Она вышла из зала, с наслаждением вдохнув полной грудью прохладный ночной воздух. В портике факелы были потушены, и только луна, заглядывая между колонн, отражаясь в фонтане, превращала струи из водяных в серебряные.
Эмер оглянулась, но никого не увидела. Тилвин опять осторожничает. А ведь она прямо сказала, что презирает высокородную спесь и не считает хорошим тоном воротить нос от бедного родственника. Она опустила палец в чашу фонтана. Вода была холодная, как лёд, даже кости заломило.
— Вы пришли быстро, это разумно, — раздался сзади голос, который никак не мог принадлежать начальнику стражи из Дарема.
Голос звучал приглушенно, но не вяло, и в нём слышались знакомые нотки, так говорил… так говорили… лорд Саби и его прислужник!
Стремительно развернувшись на каблуках, Эмер чуть не столкнулась с человеком в черном. Ларгель Азо. Первым её желанием было отступить, но она вспомнила, что Роренброки не боятся и самого короля, а значит, бегство ей не пристало. Она расправила плечи и вскинула подбородок так горделиво, словно принимала гостей на пару с королевой.
Ларгель Азо был одного роста с Эмер, и глаза их оказались на одном уровне.
— Я не засвидетельствовал почтение, леди Фламбар, — сказал епископ, буравя Эмер взглядом. — Весьма рад, что в Дареме появилась хозяйка.
Его сухой тон никак не вязался с учтивыми словами. Эмер, неосторожно заглянувшая в глаза епископу, ощутила, как её словно затягивает в омут, и выбраться оттуда нет никакой возможности. Светло-карие глаза загорелись, будто разглядели что-то в глубине сознания девушки, зрачки вдруг вспыхнули приглушенным красным светом, и Эмер слабо вскрикнула, пытаясь закрыться рукой. Точно так же, как лорду Саби, она не могла противиться его помощнику. Только лорд Саби использовал свою силу мягко, исподволь, а тут магическая атака разума была жестокой и разрушительной.
Епископ Ларгель перехватил её запястье и заставил развернуть руку ладонью вверх.
— Я знаю о метке, — сказал он. — Она здесь.
— И чего же хотите теперь? — спросила Эмер, отчаянно храбрясь.
Епископ резко отпустил её, и Эмер поспешила вытереть руку. Ей показалось омерзительным прикосновение чёрного человека. Но на милорда Ларгеля этот жест не произвел впечатления.
— Так чего вы хотите? — опять вопросила девушка.
— Хочу понять, в каких сношениях вы состоите с упырями, — сказал епископ приглушенно и со значением.
Эмер уже была знакома подобная манера разговора. Лорд Саби и его люди говорили так же — негромко, но повергая собеседника в панический ужас.
— Если вы знаете про метку, — сказала она, машинально пряча ладонь, — то должно быть, знаете и о том, что я служу вашему господину. Спросите его об упырях, ибо мне о них ничего не известно.
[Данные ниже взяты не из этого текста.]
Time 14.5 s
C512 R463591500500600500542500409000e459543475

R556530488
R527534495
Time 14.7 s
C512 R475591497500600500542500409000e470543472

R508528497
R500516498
Красный свет в глазах епископа погас.
— Возможно, вы и правы, — сказал он. — А возможно — лжёте. Как бы там ни было, помните, что я слежу за каждым вашим шагом.
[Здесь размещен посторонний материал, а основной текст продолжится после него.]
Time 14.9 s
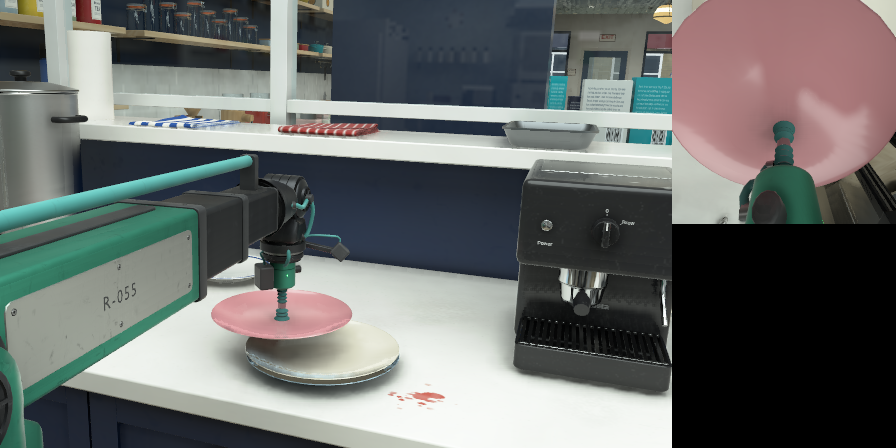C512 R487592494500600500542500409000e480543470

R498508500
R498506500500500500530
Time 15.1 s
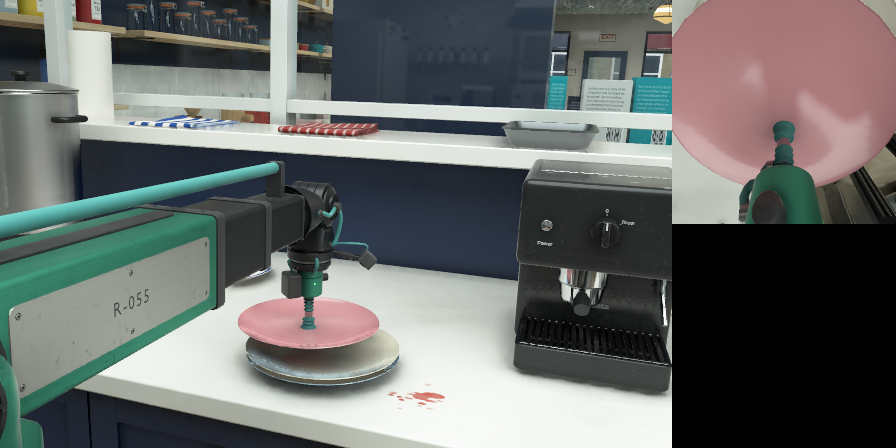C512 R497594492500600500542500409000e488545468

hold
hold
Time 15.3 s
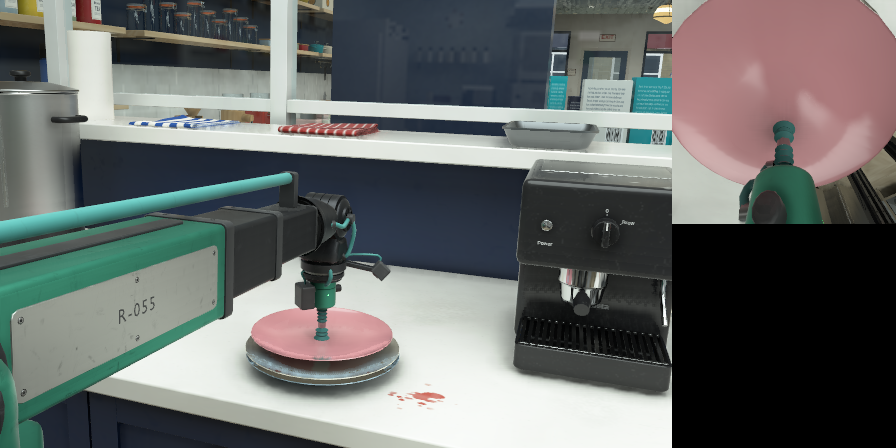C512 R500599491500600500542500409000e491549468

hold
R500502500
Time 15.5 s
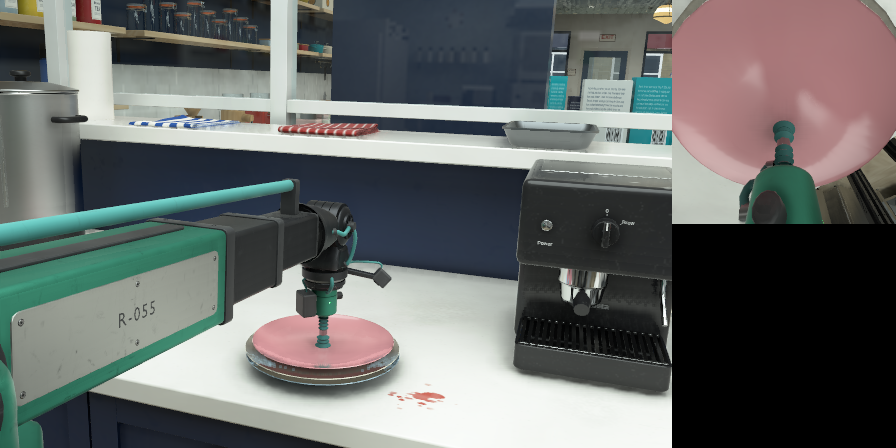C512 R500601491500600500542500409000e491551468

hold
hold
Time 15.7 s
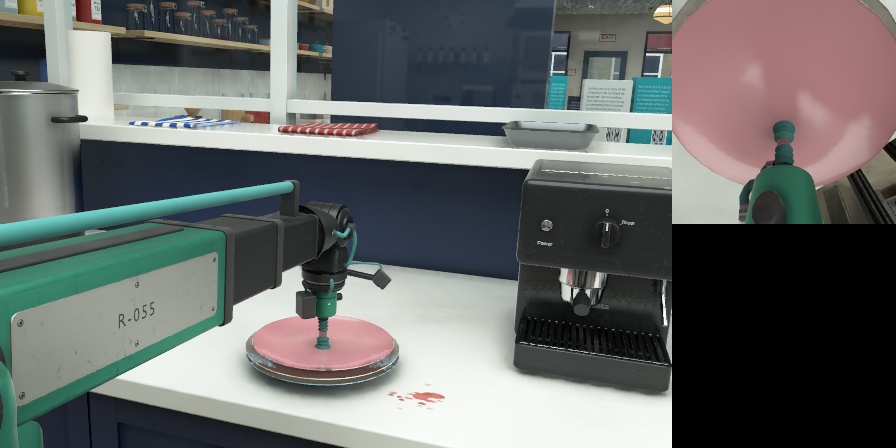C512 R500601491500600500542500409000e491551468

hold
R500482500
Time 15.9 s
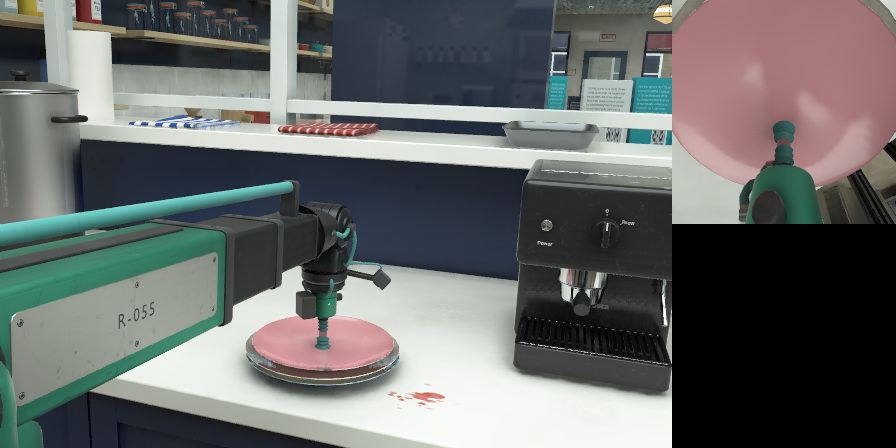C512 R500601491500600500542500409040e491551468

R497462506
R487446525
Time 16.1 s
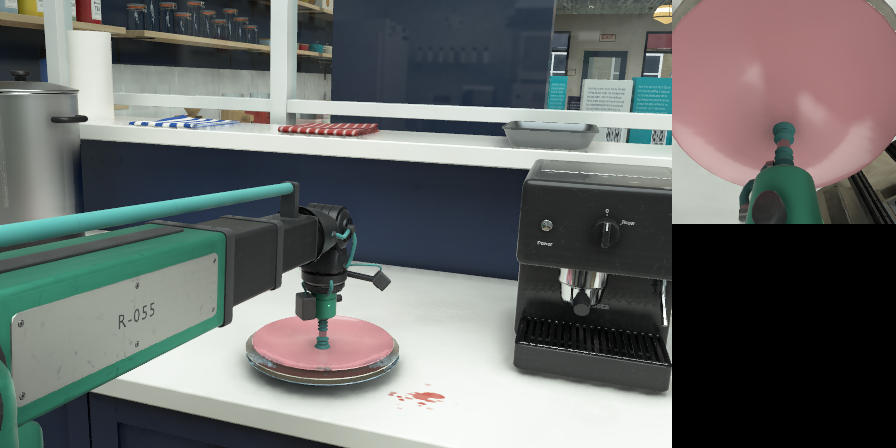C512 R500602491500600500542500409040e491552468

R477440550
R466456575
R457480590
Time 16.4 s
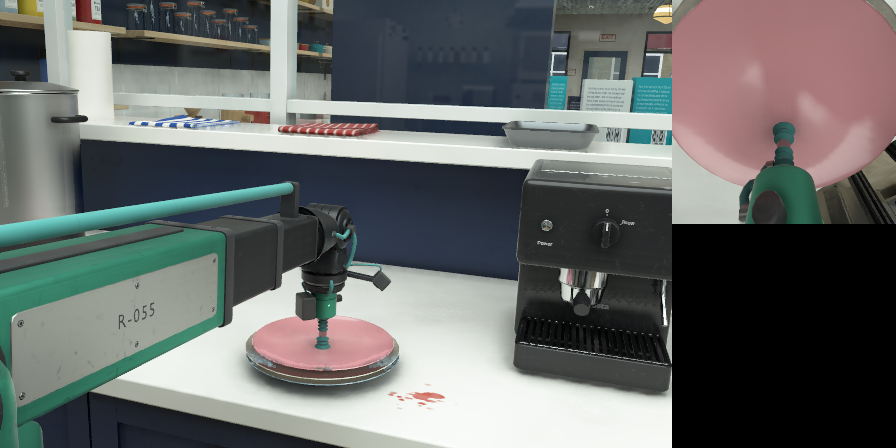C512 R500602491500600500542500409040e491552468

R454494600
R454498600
Он приблизил лицо так близко к лицу Эмер, что она смогла разглядеть красные прожилки на глазных яблоках. В глубине зрачков плясали красноватые сполохи — словно огненные змеи вертелись в бешеном танце.
— Я был против, когда милорд Саби выбрал вас в жёны Фламбару, — сказал он приглушенно. — Вы мне не нравитесь. И я вам не нравлюсь. Вас коробит, когда вы смотрите на меня.